§ 135.167 Emergency equipment: Extended overwater operations.
(a) Except where the Administrator, by amending the operations specifications of the certificate holder, requires the carriage of all or any specific items of the equipment listed below for any overwater operation, or, upon application of the certificate holder, the Administrator allows deviation for a particular extended overwater operation, no person may operate an aircraft in extended overwater operations unless it carries, installed in conspicuously marked locations easily accessible to the occupants if a ditching occurs, the following equipment:
(1) An approved life preserver equipped with an approved survivor locator light for each occupant of the aircraft.
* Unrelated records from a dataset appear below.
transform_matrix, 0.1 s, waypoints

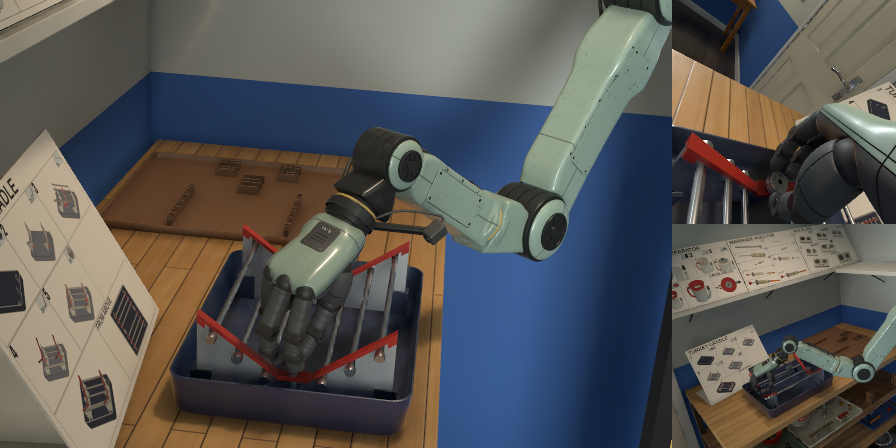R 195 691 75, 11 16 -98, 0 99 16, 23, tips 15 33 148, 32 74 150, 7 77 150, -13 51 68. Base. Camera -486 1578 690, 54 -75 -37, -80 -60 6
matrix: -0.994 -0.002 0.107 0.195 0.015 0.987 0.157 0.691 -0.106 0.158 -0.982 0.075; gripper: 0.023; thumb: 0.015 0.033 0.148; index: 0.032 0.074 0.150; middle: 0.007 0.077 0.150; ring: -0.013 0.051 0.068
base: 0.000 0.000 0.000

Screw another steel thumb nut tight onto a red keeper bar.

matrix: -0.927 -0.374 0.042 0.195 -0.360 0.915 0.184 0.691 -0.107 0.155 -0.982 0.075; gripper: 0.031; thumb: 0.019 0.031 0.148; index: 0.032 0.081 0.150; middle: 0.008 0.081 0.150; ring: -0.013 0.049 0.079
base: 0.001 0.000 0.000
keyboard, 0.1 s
The life preserver must be easily accessible to each seated occupant.
(2) Enough approved liferafts of a rated capacity and buoyancy to accommodate the occupants of the aircraft.
(b) Each liferaft required by paragraph (a) of this section must be equipped with or contain at least the following:
(1) One approved survivor locator light.
(2) One approved pyrotechnic signaling device.
(3) Either—
(i) One survival kit, appropriately equipped for the route to be flown; or
(ii) One canopy (for sail, sunshade, or rain catcher);
(iii) One radar reflector;
(iv) One liferaft repair kit;
(v) One bailing bucket;
(vi) One signaling mirror;
(vii) One police whistle;
(viii) One raft knife;
(ix) One CO 2 bottle for emergency inflation;
(x) One inflation pump;
(xi) Two oars;
(xii) One 75-foot retaining line;
(xiii) One magnetic compass;
(xiv) One dye marker;
(xv) One flashlight having at least two size “D” cells or equivalent;
(xvi) A 2-day supply of emergency food rations supplying at least 1,000 calories per day for each person;
(xvii) For each two persons the raft is rated to carry, two pints of water or one sea water desalting kit;
(xviii) One fishing kit; and
(xix) One book on survival appropriate for the area in which the aircraft is operated.
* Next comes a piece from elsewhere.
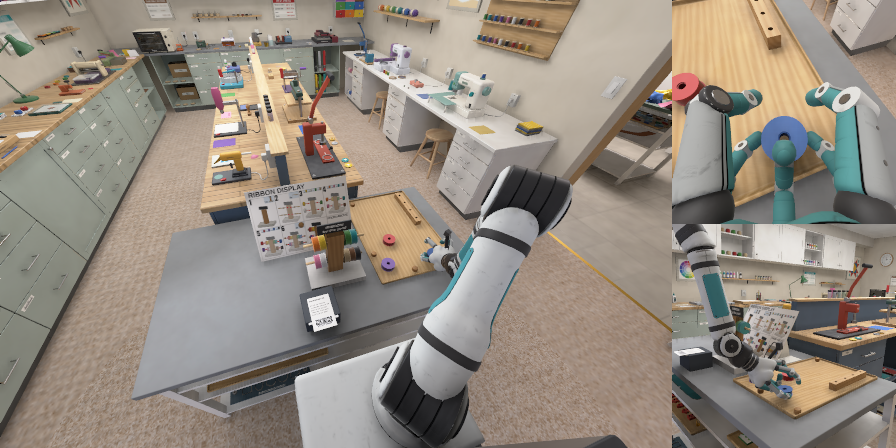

(c) No person may operate an airplane in extended overwater operations unless there is attached to one of the life rafts required by paragraph (a) of this section, an approved survival type emergency locator transmitter. Batteries used in this transmitter must be replaced (or recharged, if the batteries are rechargeable) when the transmitter has been in use for more than 1 cumulative hour, or, when 50 percent of their useful life (or for rechargeable batteries, 50 percent of their useful life of charge) has expired, as established by the transmitter manufacturer under its approval. The new expiration date for replacing (or recharging) the battery must be legibly marked on the outside of the transmitter. The battery useful life (or useful life of charge) requirements of this paragraph do not apply to batteries (such as water-activated batteries) that are essentially unaffected during probable storage intervals.